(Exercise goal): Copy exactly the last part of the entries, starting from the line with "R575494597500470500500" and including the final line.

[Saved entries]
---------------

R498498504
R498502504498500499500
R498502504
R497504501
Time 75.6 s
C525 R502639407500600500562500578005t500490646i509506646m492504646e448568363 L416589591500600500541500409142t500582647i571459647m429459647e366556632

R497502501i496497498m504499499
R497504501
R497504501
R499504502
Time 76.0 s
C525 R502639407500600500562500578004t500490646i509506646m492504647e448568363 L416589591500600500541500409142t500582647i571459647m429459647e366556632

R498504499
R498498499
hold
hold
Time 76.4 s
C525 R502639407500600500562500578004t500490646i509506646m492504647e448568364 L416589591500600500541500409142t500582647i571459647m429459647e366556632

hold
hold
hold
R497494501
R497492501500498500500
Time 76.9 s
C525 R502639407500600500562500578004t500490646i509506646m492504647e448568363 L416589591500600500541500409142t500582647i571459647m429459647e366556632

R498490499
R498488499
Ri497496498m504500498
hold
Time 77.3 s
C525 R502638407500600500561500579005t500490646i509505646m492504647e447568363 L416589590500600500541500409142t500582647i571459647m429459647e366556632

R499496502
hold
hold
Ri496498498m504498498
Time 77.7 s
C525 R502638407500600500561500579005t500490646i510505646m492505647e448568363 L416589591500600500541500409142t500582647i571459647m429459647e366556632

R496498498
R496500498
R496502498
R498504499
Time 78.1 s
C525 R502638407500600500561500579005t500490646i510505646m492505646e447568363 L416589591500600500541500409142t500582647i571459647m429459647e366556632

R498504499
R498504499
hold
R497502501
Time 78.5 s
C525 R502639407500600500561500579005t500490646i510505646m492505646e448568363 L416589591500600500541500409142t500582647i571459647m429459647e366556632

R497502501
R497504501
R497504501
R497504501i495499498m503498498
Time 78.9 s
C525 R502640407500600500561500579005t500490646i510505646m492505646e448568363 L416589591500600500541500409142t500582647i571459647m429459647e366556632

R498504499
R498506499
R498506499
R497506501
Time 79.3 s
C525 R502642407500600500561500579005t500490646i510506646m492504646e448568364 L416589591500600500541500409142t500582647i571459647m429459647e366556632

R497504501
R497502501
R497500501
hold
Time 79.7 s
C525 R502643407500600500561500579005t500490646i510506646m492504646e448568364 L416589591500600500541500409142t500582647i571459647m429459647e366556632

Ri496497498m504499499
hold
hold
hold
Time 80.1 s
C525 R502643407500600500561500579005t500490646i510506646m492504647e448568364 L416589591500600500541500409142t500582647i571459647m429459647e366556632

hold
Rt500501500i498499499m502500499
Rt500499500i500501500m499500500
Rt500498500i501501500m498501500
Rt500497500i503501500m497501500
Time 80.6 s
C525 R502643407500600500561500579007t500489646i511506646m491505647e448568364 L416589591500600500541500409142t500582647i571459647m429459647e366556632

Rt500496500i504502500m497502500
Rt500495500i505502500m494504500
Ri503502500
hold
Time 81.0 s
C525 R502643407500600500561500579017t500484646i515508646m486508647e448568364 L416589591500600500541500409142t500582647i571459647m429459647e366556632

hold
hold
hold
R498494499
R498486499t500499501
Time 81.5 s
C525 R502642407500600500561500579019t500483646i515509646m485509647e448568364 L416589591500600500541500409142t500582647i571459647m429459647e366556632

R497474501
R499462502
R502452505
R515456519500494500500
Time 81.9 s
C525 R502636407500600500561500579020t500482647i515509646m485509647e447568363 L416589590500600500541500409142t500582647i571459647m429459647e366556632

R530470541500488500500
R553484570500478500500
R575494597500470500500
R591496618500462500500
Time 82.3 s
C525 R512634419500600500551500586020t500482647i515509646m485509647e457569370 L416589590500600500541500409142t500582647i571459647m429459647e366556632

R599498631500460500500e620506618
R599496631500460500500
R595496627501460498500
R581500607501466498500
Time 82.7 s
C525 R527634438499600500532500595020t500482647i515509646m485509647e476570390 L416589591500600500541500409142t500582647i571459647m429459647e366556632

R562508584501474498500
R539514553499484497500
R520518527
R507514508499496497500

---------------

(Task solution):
R575494597500470500500
R591496618500462500500
Time 82.3 s
C525 R512634419500600500551500586020t500482647i515509646m485509647e457569370 L416589590500600500541500409142t500582647i571459647m429459647e366556632

R599498631500460500500e620506618
R599496631500460500500
R595496627501460498500
R581500607501466498500
Time 82.7 s
C525 R527634438499600500532500595020t500482647i515509646m485509647e476570390 L416589591500600500541500409142t500582647i571459647m429459647e366556632

R562508584501474498500
R539514553499484497500
R520518527
R507514508499496497500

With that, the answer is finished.